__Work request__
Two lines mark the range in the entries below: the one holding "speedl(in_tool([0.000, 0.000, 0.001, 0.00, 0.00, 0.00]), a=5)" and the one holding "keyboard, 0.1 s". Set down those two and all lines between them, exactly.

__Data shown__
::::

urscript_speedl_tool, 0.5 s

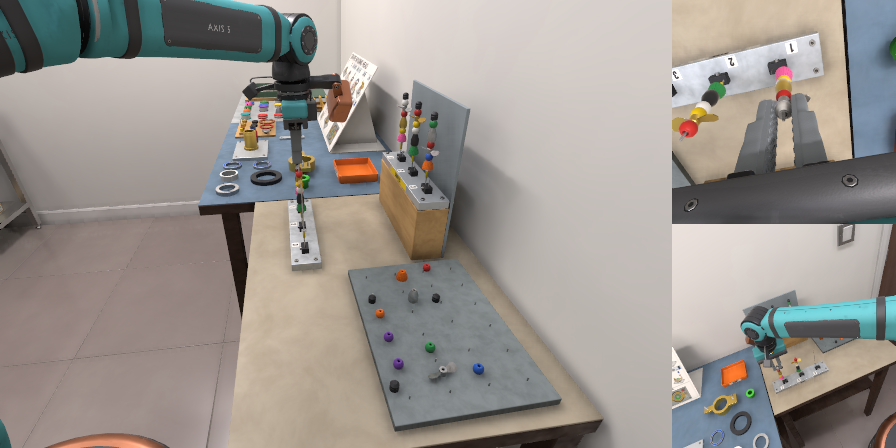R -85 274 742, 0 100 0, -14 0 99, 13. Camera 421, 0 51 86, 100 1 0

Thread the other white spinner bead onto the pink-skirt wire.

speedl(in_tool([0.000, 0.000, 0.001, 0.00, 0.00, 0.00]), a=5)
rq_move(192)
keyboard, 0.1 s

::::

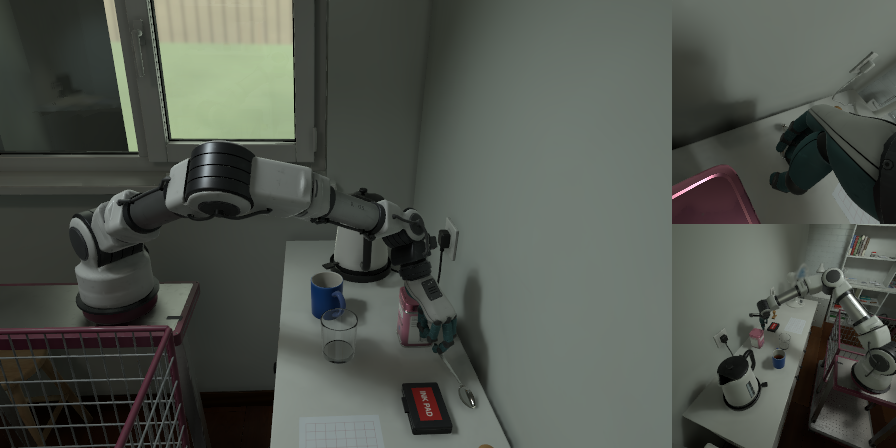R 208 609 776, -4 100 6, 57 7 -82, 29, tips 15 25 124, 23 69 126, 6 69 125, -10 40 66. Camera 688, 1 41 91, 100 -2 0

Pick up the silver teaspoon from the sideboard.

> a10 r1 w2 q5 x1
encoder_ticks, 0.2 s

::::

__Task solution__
speedl(in_tool([0.000, 0.000, 0.001, 0.00, 0.00, 0.00]), a=5)
rq_move(192)
keyboard, 0.1 s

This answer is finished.